第90話祐君の部屋で、玉鬘談義(2)

文字数 1,354文字

祐君は、大きなノートを珈琲にぶつからないように、ゆっくり丁寧に広げた。

私、菊池真由美はキョトン状態だったけれど、「その丁寧さと、指の美しさ」に、「胸キュン」状態(ヨダレは我慢だ)。

祐君は、ちょっと恥ずかしそうに、その理由を説明する。
「高校生の時、部活の仲間と図書館でこんなことをしたことがあったので」
「本当は、ホワイトボードが便利」

意味がわかった。
勝手にゴチャゴチャしゃべっていると、つい、堂々巡りになるってことか。(祐君は賢い!私も祐君と同じ高校に通いたかった)

純子さんが、発言。
「で、玉鬘だよね、まあ、シンデレラのような」
「夕顔の娘で、筑紫に、そこで育って」
「肥後のゲンの求婚から逃げて、都に戻って、石清水さんに行って、その次に長谷寺、そして光源氏の六条院に、宮中に入る予定が、髭黒大将に」(まあ、私と同じようなことを言う)

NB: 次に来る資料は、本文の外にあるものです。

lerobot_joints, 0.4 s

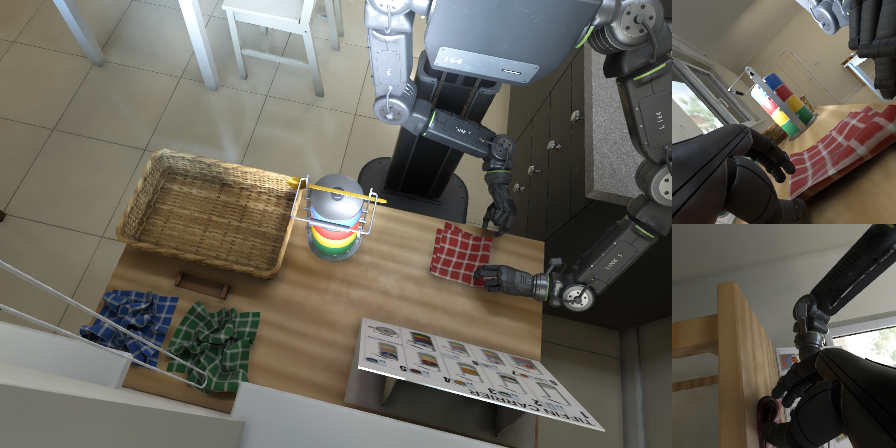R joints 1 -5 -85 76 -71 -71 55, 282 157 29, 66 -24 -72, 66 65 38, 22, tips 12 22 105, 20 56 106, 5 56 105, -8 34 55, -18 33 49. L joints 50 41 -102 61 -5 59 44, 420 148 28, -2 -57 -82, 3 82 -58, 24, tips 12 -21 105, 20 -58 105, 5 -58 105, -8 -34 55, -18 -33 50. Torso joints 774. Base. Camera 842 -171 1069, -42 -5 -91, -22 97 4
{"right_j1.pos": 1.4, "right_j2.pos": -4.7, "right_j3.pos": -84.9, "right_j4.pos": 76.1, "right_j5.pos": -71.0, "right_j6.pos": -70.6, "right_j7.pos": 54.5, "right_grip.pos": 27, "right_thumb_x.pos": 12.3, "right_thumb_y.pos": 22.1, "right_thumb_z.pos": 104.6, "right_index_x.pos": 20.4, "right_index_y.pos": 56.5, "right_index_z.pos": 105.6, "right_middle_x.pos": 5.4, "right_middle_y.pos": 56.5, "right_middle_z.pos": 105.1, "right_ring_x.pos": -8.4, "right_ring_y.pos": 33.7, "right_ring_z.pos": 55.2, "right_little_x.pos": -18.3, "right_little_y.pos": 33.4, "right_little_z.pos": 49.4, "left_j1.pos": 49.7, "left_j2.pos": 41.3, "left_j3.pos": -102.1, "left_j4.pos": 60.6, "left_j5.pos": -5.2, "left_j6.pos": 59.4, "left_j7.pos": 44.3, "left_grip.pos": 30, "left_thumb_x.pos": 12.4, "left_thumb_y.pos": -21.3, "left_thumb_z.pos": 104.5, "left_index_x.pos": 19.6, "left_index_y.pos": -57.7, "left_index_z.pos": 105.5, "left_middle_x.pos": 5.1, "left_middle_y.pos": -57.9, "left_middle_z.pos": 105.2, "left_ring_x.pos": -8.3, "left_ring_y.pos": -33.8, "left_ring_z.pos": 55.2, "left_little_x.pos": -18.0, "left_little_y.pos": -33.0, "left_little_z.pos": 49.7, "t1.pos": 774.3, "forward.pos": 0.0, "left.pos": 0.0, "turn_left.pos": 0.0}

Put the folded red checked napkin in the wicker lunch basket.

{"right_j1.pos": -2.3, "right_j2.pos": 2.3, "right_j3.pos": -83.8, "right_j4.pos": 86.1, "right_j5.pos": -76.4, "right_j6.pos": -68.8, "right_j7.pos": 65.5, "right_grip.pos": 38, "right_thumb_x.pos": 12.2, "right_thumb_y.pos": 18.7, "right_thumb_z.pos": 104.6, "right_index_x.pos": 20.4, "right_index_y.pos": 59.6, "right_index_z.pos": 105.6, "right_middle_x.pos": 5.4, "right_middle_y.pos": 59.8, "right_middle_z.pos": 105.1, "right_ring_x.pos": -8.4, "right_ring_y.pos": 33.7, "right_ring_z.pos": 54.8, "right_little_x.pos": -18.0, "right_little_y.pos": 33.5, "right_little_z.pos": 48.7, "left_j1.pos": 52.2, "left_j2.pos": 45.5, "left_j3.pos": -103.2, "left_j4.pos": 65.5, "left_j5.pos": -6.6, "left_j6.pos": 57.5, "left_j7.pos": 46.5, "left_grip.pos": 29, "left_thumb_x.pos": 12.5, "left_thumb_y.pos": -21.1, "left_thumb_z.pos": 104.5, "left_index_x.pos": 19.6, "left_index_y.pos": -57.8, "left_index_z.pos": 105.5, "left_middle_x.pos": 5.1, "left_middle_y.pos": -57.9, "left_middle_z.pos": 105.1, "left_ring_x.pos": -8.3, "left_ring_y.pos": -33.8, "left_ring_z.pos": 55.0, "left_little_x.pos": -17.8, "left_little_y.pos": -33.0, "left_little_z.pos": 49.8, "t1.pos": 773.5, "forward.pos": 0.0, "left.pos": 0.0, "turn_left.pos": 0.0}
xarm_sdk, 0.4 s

祐君は、大きなノートに、サラサラと、要点を書いていく(字も、上手だ、かっこいい感じ)

書き終えた祐君
「夕顔については、軽く整理しておいたほうがいいかな」

純子さんは意味不明感を示す。
「う・・・うーん・・・」
私も、似たようなもの。
「それほど、関係あるかな」

祐君は、真面目顔。
「全くない・・・とは言えない、と思うんです」
「夕顔の娘、ということ、大切かなと」

純子さん
「頭の中将の娘でもあるよね」

「頭の中将の娘を産んだけれど、正妻が怖い人で、身を隠したと」
(結局、私と純子さんのレベルは、同じようなもの)

祐君は、純子さんと私の言ったことを、サッとノートにメモして、発言。
「僕が考える、問題点の一つに関係することがあって」

純子さん
「うん?なあに?」

「問題点?」
(二人とも、気づいていないのだ)

祐君
「要するに、母夕顔と光源氏との問題ある逢瀬が、母の死を招く破滅的な結末」
「その設定の裏に、三輪山説話がある、光源氏が顔を隠して、夜ごとに夕顔のもとに訪れたとか」
「宇多天皇と京極御息所が河原院で密会し、左大臣源融の霊に襲われた、の話を下敷きに、とかの説はともかく」
「その悲劇的な結末により、4歳で、筑紫に逃れるしかなかった、ということ」
「あてにならない男親、突然死んでしまった母、そして都の生活を望むべくもない、その中で育つ彼女の気持ちもあるし」
「・・・でも、源氏が逢瀬に来なかったら、そんな苦労を味わっただろうか」

祐君の示したテーマは、純子さんにも、私にも重かった。

純子さん
「光源氏は、自由な恋愛を求めて、その恋愛の中では苦しむけれど・・・」
「実生活に、何ら支障が発生したわけではない」


「玉鬘にとっては、母も結果的に死んでしまい(ある意味、光源氏に殺された?)、京での生活を破壊され、筑紫の田舎暮らし、しかも乳母夫妻に養われる・・・か・・・」

祐君は、真面目顔のまま。
「光源氏の罪深さを示す話でもある、と思うんです」
「あるいは、身分差別世界の罪深さも、厳然とある」

純子さんと私は、顔を見合わせた。

純子さん
「面白い、腰を据えて?」

「はい、話が、深く」

祐君は、少し憂いを含んだ顔になった。
「結局、玉鬘と、髭黒が、あんなことになる原因が、コトの発端から、全てつながっているような・・・」
「その意味で、作者紫式部の意図が・・・」

純子さんと、私は、思わず身を乗り出した。
祐君の次の言葉が、待ちきれない。